Takaar had eaten well that morning. Fish from the tributary of the River Shorth that ran not three hundred yards from him, spouting into a fabulous waterfall down the cliffs a little way to the south. He would need all the strength of that last meal in the hours to come, if his suppositions were correct.

Going back into his hut, Takaar glanced around at the walls and table as he always did.

‘Should I die today, what will be the judgement of the elves when my work is found?’

That you are a filthy coward who has researched a thousand ways to die and yet has not the courage to use any of them on purpose.
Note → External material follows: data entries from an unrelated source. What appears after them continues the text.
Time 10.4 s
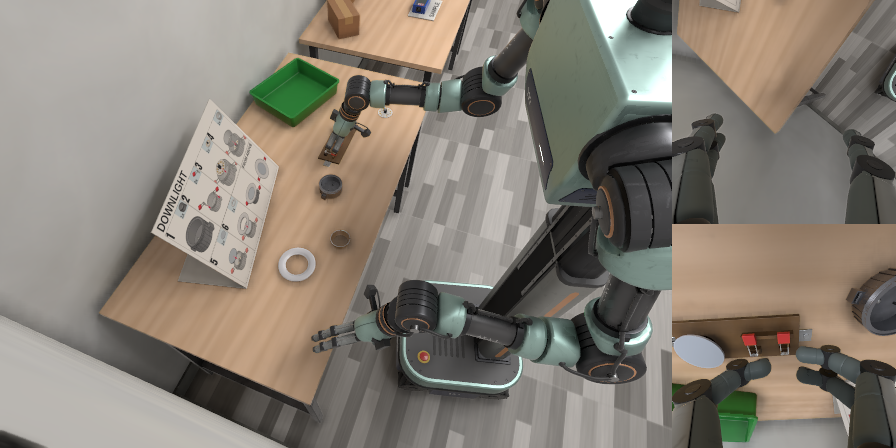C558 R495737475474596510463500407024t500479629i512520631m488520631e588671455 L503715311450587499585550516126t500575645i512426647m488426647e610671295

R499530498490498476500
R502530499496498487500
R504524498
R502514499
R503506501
The fact that your death was an accident would be the final insult.

‘Why do I listen to you?’

Because deep down in the dying embers of your sanity and morality, you know that I am right.

Three hundred pots sat on rough shelves around the walls. Each one marked and named on the carved wood hanging at the right-hand end of each shelf. Too few had detailed descriptions of properties, effects and the more complex notes on mixing and various cooking methods, but even if he did die today, if was a start. A bright TaiGethen or Silent priest could take it on.

Takaar pulled his fine knife from his boot. He’d spent day upon day honing the blade to little more than a spike with a needle tip. He took the cloth lid from the venom pot and looked inside. The taipan had yielded a decent amount of the toxin. More than enough to kill him a hundred times over.

Takaar dipped his knife point into the pot and withdrew it, assessing the small teardrop glistening on it. It was mid-sized in his terms. A gamble given what he’d seen out in the wild. He did his last equipment check. Saw the food, the water, the cloths and the hollowed-out log bucket. They sat next to a hammock raised three feet from the ground between the two tree trunks around which he’d built the hut.

Takaar pricked his skin with the blade point, just on the underside of his wrist. He breathed very deeply. This was the time when he felt exhilaration and empowerment. The time to join with nature in a way no TaiGethen, no elf, had ever done. To survive was to understand more. And to find another weapon to use against the Garonin.

Are you really so deluded? Actually, I suppose you are. The Garonin are gone. You ran away from them and slammed the door in their faces, remember? Or does that not fit with your convenient truth?

‘Now there you really are wrong. You never escape the Garonin. Trust me. They’ll be back.’

Trust is not something anyone will have in you ever again.

‘That is part of my penance. Now shush. I have symptoms and reactions to feel.’